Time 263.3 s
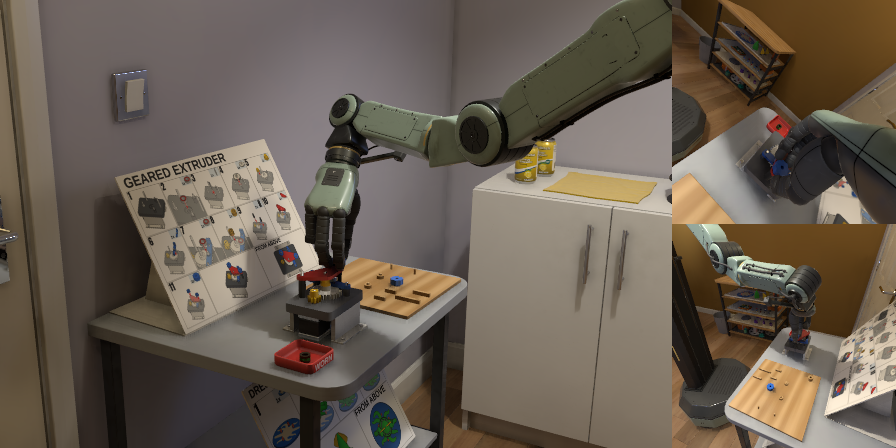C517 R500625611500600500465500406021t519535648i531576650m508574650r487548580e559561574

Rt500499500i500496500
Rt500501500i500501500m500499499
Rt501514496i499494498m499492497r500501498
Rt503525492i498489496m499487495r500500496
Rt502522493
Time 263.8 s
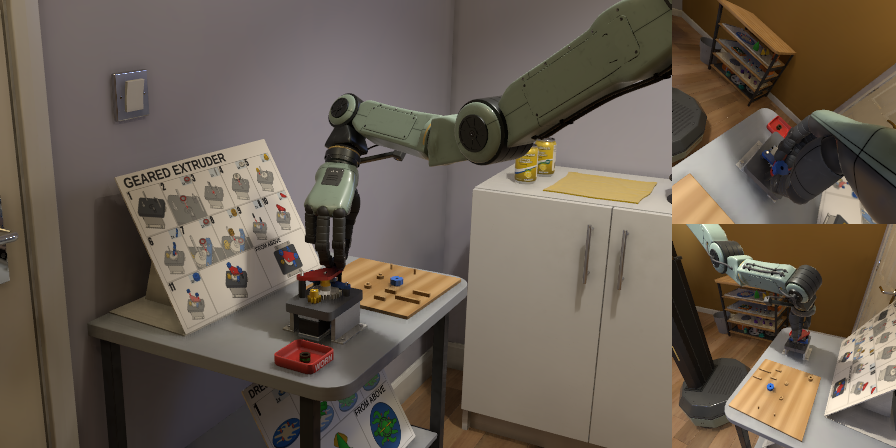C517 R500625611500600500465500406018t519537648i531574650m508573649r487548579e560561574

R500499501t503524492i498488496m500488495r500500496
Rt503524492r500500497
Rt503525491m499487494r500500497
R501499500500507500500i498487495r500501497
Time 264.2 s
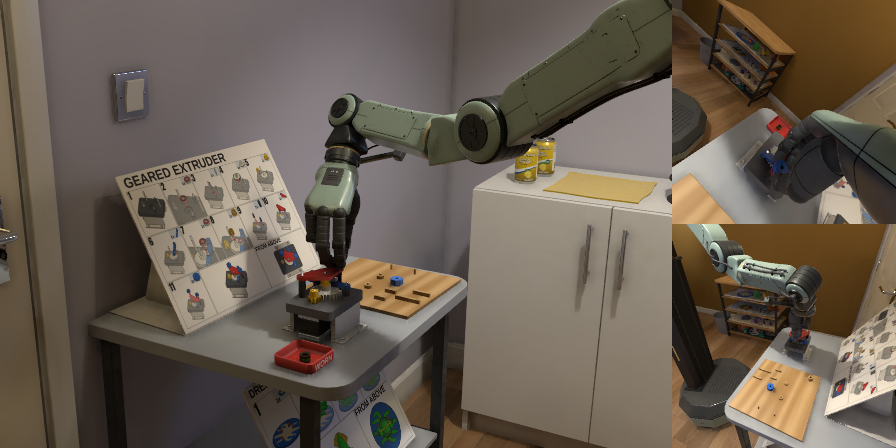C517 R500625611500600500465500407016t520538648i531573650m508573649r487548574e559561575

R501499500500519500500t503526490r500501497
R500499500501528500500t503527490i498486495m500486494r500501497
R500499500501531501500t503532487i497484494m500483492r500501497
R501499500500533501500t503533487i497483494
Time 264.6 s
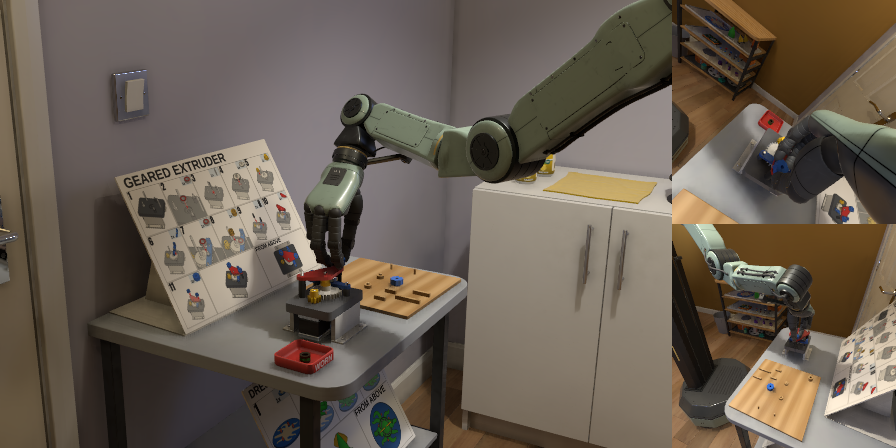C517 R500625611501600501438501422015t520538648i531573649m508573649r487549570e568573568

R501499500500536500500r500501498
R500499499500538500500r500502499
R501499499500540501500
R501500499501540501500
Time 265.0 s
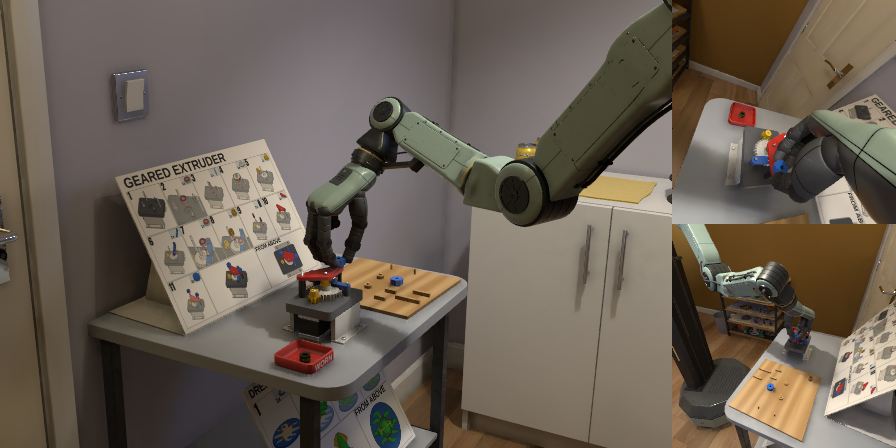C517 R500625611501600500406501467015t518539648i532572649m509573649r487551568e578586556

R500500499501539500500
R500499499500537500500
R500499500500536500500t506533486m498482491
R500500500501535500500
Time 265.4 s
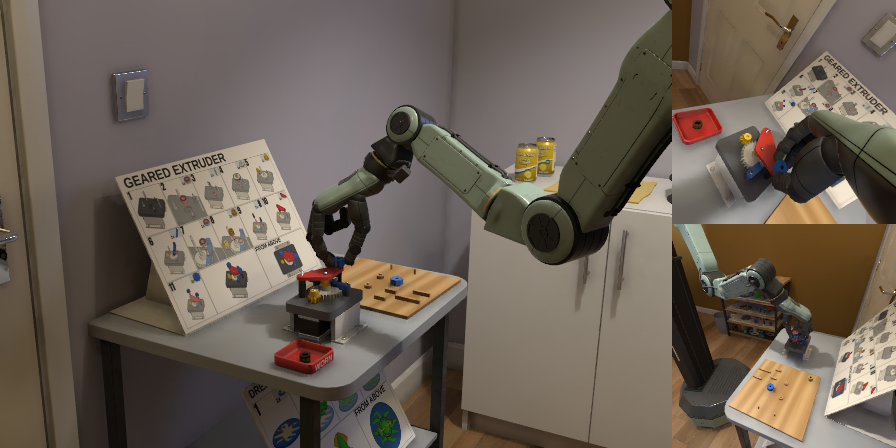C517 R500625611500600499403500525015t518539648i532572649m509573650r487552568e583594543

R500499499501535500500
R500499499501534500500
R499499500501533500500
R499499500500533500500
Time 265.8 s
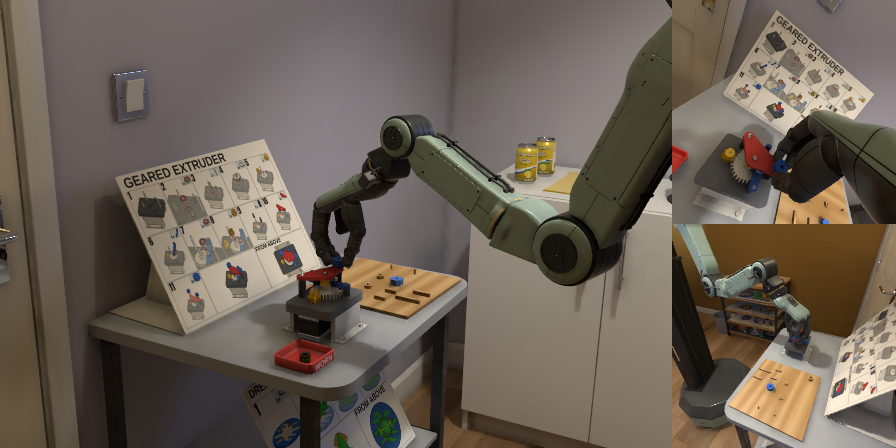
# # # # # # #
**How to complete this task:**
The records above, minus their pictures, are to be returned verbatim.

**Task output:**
Time 263.3 s
C517 R500625611500600500465500406021t519535648i531576650m508574650r487548580e559561574

Rt500499500i500496500
Rt500501500i500501500m500499499
Rt501514496i499494498m499492497r500501498
Rt503525492i498489496m499487495r500500496
Rt502522493
Time 263.8 s
C517 R500625611500600500465500406018t519537648i531574650m508573649r487548579e560561574

R500499501t503524492i498488496m500488495r500500496
Rt503524492r500500497
Rt503525491m499487494r500500497
R501499500500507500500i498487495r500501497
Time 264.2 s
C517 R500625611500600500465500407016t520538648i531573650m508573649r487548574e559561575

R501499500500519500500t503526490r500501497
R500499500501528500500t503527490i498486495m500486494r500501497
R500499500501531501500t503532487i497484494m500483492r500501497
R501499500500533501500t503533487i497483494
Time 264.6 s
C517 R500625611501600501438501422015t520538648i531573649m508573649r487549570e568573568

R501499500500536500500r500501498
R500499499500538500500r500502499
R501499499500540501500
R501500499501540501500
Time 265.0 s
C517 R500625611501600500406501467015t518539648i532572649m509573649r487551568e578586556

R500500499501539500500
R500499499500537500500
R500499500500536500500t506533486m498482491
R500500500501535500500
Time 265.4 s
C517 R500625611500600499403500525015t518539648i532572649m509573650r487552568e583594543

R500499499501535500500
R500499499501534500500
R499499500501533500500
R499499500500533500500
Time 265.8 s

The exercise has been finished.